Pale wanderings, these! And sad. For they tell me that in all the so-called practical affairs of life I am a weak person of confused mentality. There is bitterness in the thought.
I rather like that man. I think I feel a deep pity for him. And I am his mortal enemy. I can not understand it. But it is so.
I think I will give you up, you Journal that have so long been my companion in the rich solitude of my working life. For this life of mine is a working life no longer. It has turned off into the dark byways of passion. My purpose, hitherto compelling, falters now. My once clear mind is clouded and confused. I do not know when I shall work again. I do not know what I shall do. I only know that all is dark and still in the room next to this dingy room of mine, and that a sad, beautiful woman sleeps softly there. I only know that I love her beyond my strength, and yet that I seem unable to hate the man who would hate me if he knew.
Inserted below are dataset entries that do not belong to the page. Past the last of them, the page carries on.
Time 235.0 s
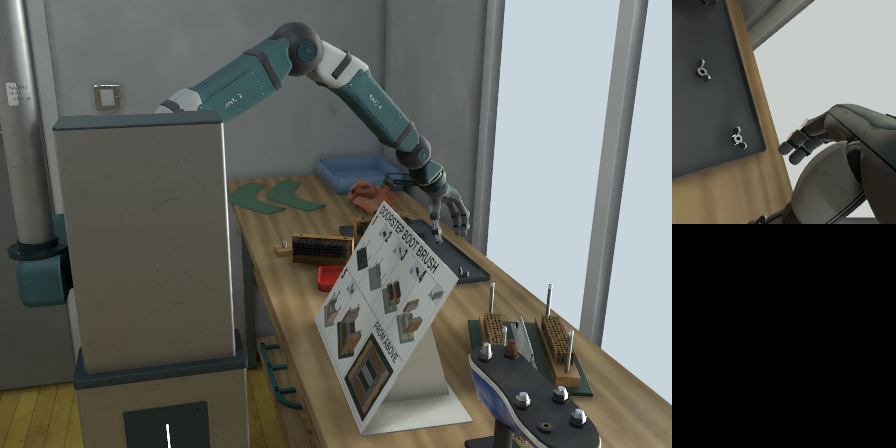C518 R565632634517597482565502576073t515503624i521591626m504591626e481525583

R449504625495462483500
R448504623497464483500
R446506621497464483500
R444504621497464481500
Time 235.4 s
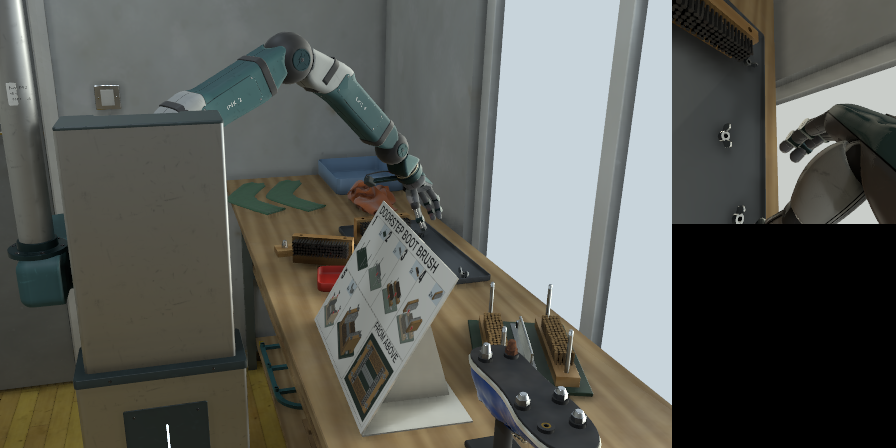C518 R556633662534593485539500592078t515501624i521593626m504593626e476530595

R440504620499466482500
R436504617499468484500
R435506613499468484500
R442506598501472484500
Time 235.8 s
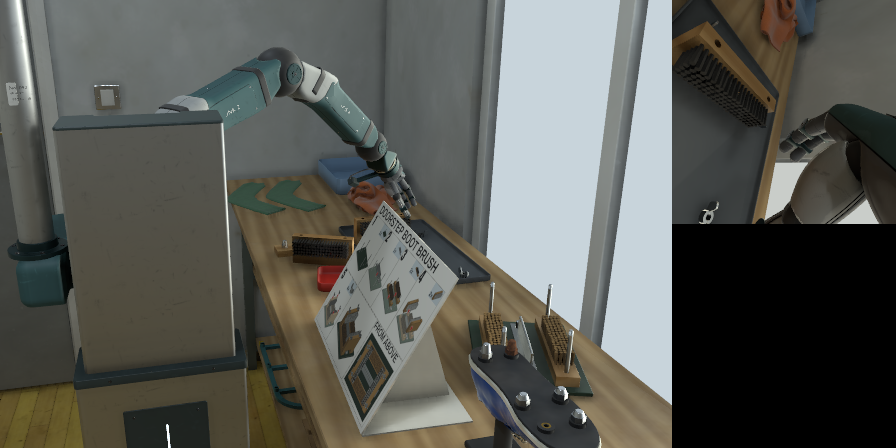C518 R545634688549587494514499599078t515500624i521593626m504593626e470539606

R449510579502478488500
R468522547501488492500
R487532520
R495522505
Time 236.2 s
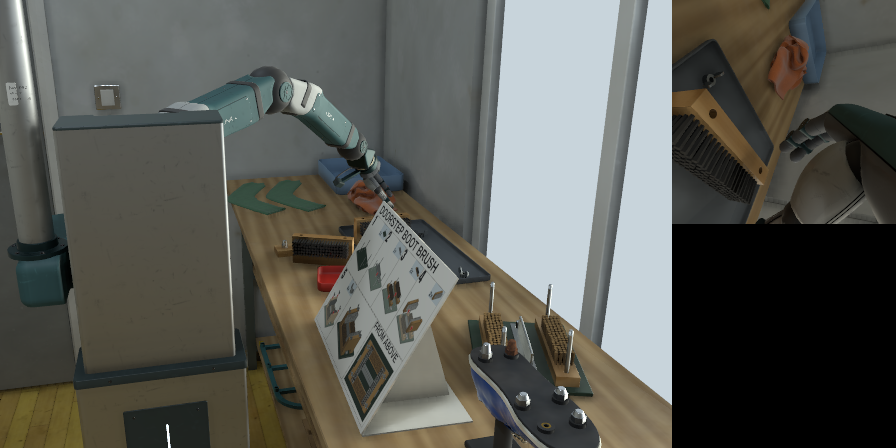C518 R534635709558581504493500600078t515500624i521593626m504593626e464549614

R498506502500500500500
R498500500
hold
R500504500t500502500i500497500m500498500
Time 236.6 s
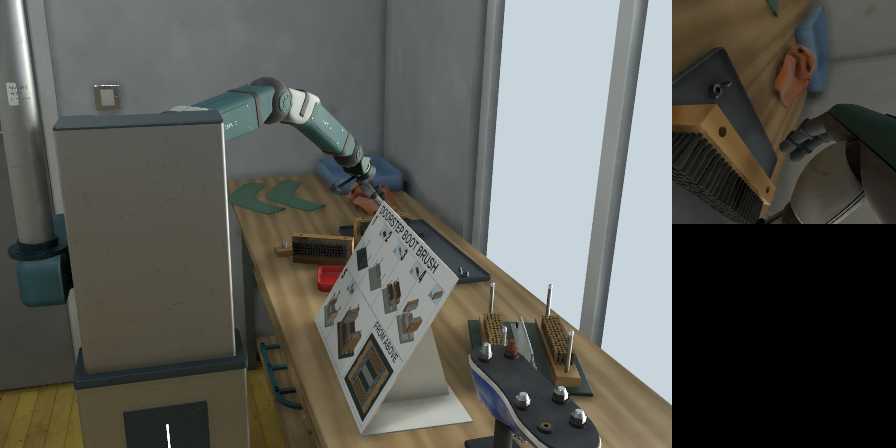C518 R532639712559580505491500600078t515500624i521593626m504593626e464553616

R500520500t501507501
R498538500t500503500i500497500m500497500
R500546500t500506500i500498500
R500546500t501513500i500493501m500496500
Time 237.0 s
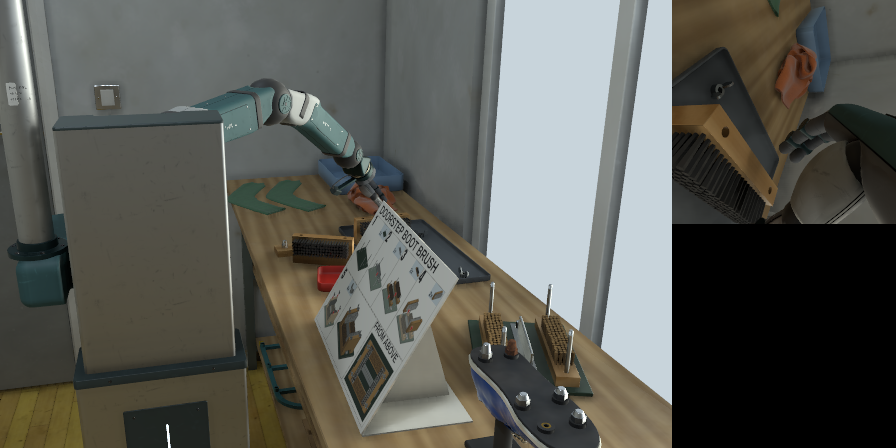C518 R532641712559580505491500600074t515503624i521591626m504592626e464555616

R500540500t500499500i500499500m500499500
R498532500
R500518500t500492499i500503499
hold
It is only a little later—in the very early morning. I have reconsidered. I shall not yield to this weakness. After all, it may steady me to continue my old-time habit of writing everything down. Besides, it is clear that I shall have no sleep this night. It will be better to keep occupied at something.
It was my weakness for introspection, I think, that brought me to that state of bewilderment. I seem to get along better when I confine my narrative closely to the facts. I must resolve again, as I have resolved before, simply to tell what took place. Just tell it.
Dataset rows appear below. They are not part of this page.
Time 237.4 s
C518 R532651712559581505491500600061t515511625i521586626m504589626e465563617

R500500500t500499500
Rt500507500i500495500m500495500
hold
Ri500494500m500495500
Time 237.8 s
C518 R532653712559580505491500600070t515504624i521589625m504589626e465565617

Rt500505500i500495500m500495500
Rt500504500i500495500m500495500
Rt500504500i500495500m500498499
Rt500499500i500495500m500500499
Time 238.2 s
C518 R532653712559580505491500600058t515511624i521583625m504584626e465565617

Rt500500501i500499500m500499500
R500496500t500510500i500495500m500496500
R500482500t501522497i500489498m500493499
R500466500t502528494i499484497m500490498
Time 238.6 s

I turned away from the bar-room door. A number of men from one of the legations approached along the corridor. They were talking and laughing rather freely, and were all tall men, so that I neither heard nor saw the man behind them until after I had stepped aside and across the corridor to let them pass in to the bar. And the man behind followed them in without seeing me.
It was Sir Robert. He was in evening dress, of course, true to his British breeding. His monocle dangled against his shirt front. He was bowed a little. His hands shook perceptibly as he walked. And I observed that same new nervous twitching on the left side, of his face.
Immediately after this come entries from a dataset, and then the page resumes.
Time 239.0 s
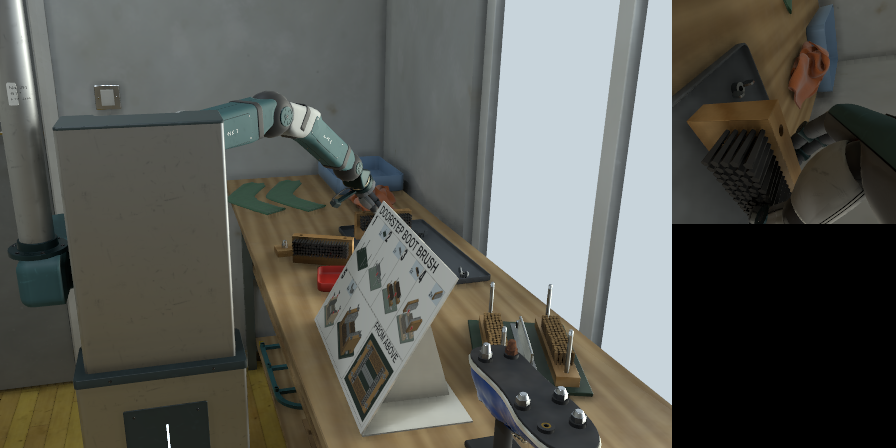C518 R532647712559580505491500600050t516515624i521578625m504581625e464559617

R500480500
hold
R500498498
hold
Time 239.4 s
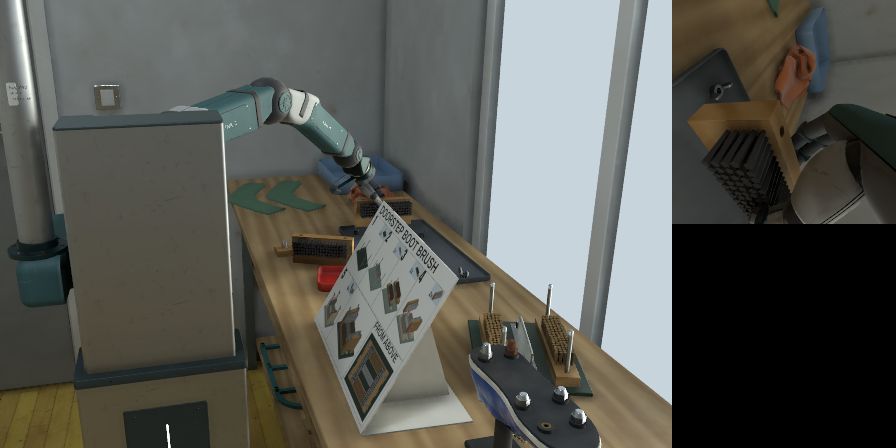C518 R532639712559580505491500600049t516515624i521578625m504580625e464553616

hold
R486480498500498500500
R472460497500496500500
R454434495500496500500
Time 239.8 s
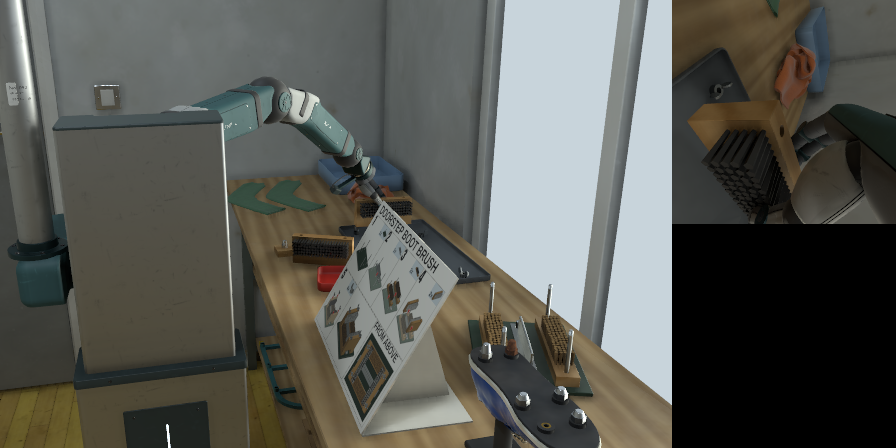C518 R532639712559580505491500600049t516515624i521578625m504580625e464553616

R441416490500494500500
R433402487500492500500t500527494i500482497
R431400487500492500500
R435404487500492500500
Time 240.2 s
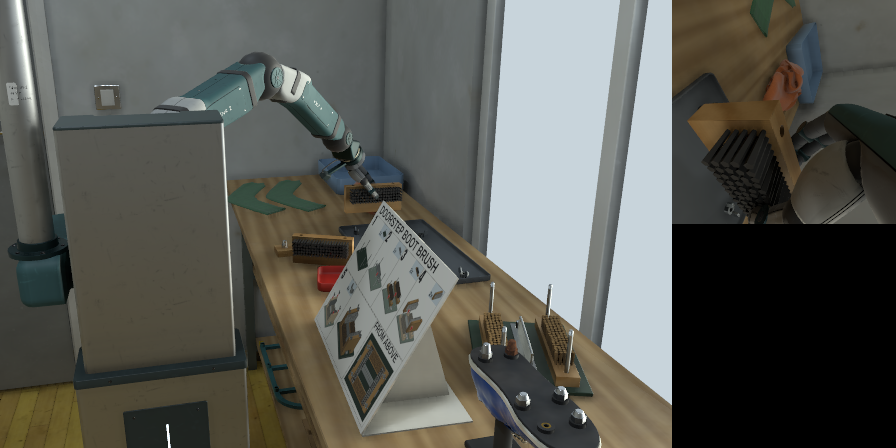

He stepped a little way into the room and looked about, as I had done. I waited. I did not seem to care whether he saw me or not, but felt no desire to invite conversation with him.
His eyes finally rested on the drunken man in the corner. His left eyelid drooped and drooped, as it always does when he is thinking intently. It seemed to me that he stood there for a long time, and that there was irresolution on his face. Myself, I could not take my eyes off him; it fascinated me to watch his drooping eyelid and the twitching corner of his mouth.
After a time he slowly turned and came out. He did not so much as know that I was there. He was studying the carpeted floor—thinking, thinking. I followed him.